He had behaved the better of the two, but everyone was glad to see him go—except old Sampson, to whom anything like ill-feeling gave genuine pain. He liked a placid world in which one could babble in amity about the moon. But to the rest Philbin was a bore. His Weltpolitik was uninteresting. His European cataclysm was a tale told by an idiot, full enough of learning, but signifying little or nothing. One could imagine baseball games on Mars, and make the matter realistic; but Philbin’s imaginings dealt in palpable absurdities. Even at Isham’s talk had limitations. Philbin had been a war correspondent in the Balkans, and they thought it had upset his mind.
Savelle affected to ignore his going away, and went on with his expounding of Twinkle Sampson’s discovery—so he was pleased to call it. He ridiculed Philbin’s criticism more fiercely than before. He, Sampson, had given a marvellously stimulating example, Savelle said, of what religious thought meant, that it was not in man to create, only in God. All that was human was imitation, even as man himself was God’s image. In truth, Philbin’s attack had stimulated him, and he talked that night better than he had ever talked. He felt that he had come off a second best in the encounter, and he determined to wipe out the remembrance from the memory of his hearers. Poor old Twinkle, hearing himself eulogized for the first time in his life, probably, sat in silence, winking almost tearfully, too amazed to be pleased.
And always after he made a point of emphasizing this theory of his—or of Sampson’s—as he called it. It became the rival in this talk of Christian economics. He did so without argument, for Philbin did not come back. A Futurist painter, who had found out Isham’s purely by accident, gradually took his place. At Isham’s places were always taken gradually. To make up for it they were generally taken for a very long time. Philbin’s was the first defection, in fact, since Twinkle’s low-toned monologues about the moon, with old Isham for the only listener, in the corner by the fireplace, had started it all eleven years ago. Philbin, too, had never been in very good standing; his trick of sarcasm hurt too many sensibilities. And then he was agnostic in everything, and Isham’s collectively believed in almost everything. Every man of them, except the Futurist painter who took his place and had scarcely known him, had some little hurt somewhere to remember him by, and so, of course, wanted to forget him.
They had almost succeeded, too, when suddenly that happened which brought his name up in all thoughts, the war. That night, the night when all rumors and surmises were solidified into the single, soul-stunning fact, nobody mentioned his name, though each knew the others were thinking of it. It seemed uncivil when they had each heard the rest make such fun of his theories. But after a few days some bolder soul broke the spell.
“Philbin—do you remember, he always prophesied it?”
But that was all, and Savelle sat silent even then.
In truth, the war changed Isham’s. Of course, it changed somehow almost everything in the world, but it changed Isham’s peculiarly.
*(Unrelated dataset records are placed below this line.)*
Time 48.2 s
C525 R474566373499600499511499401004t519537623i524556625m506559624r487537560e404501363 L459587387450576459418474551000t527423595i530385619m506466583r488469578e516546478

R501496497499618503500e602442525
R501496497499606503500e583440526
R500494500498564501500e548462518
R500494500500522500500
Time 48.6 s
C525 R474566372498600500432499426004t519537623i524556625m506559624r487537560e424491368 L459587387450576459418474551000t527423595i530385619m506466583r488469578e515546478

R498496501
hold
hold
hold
Before it had been a place where people went to talk of curious things, and now the same people went there—Sampson and Savelle and little Norvel and the Futurist painter, and old Isham himself was unchanged, nothing could alter him, and they still talked of curious things, more curious things than they had ever imagined before, but Isham’s had changed by ceasing to be different, because everywhere people were talking of the same things. Talk at Isham’s was just like talk on any street corner. In fact, the world had caught up with Isham’s.
Then one night Philbin did come back. It was in the second year of the great war, and it had been nearly five since he had gone away after his tiff with Savelle. He did not come directly into the back room, as he had been used to do, but dined by himself at a small table in front. He sat there a long time after dinner over his coffee, with his back turned to his old place. Every one of them had seen him and recognized him, and talk that night was slow. Though he had spoken to none of them and turned his back to them, each knew somehow that he would speak and that he had come there especially to speak, and that he would say something important, and they sat nervously waiting.
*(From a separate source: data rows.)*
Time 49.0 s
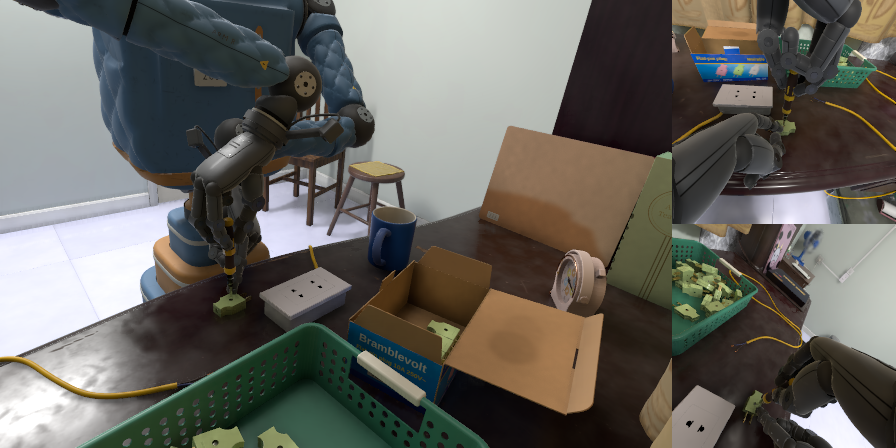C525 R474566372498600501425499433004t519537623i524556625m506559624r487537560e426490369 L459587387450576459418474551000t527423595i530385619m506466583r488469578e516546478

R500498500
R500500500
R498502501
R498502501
At last he did come, pushing back his chair and walking slowly up the room. They noticed then how he had changed. He had grown very much older. He had been scarcely fifty when he had left, and now he looked and walked like an old man, and his dress, which had always been very neat and careful, showed an old man’s carelessness. They all got up when he came and greeted him by name and with genuine cordiality. The little stings of five years since had vanished long ago. Savelle got up last and a little doubtfully, but it was Savelle he especially picked out.
“Ah, Savelle,” and he put out his hand.
Then he sat down in his old place and ordered more coffee and talked for a while quietly to his right-hand neighbor, who was little Norvel. He said nothing of himself and very little of any subject, seeming distrait and very depressed. After a little, abruptly he took the conversation in his own hands.
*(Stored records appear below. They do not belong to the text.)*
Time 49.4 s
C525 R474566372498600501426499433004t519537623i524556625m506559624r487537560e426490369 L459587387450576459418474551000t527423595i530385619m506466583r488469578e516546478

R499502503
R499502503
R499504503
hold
“Gentlemen,” he said, leaning forward with his hands folded on the cloth in front of him, “since I was here last I have had a very great sorrow. I have lost my son.”
Then he fell silent again, and apparently not hearing any of the things that were said to him.
“He was killed,” he began a second time, just as he had begun the first, “in Flanders, six weeks ago. He was twenty-two years and four months old. Before he died they pinned this on him.” He fumbled in his waistcoat, and picking out something threw it across the cloth over in front of Savelle. It was a little bronze cross known the world over, with two words on it, “For valor”. “I sent them my son and they sent me back that,” said Philbin.
It was the old Philbin voice—the same that had in turn galled each one of them.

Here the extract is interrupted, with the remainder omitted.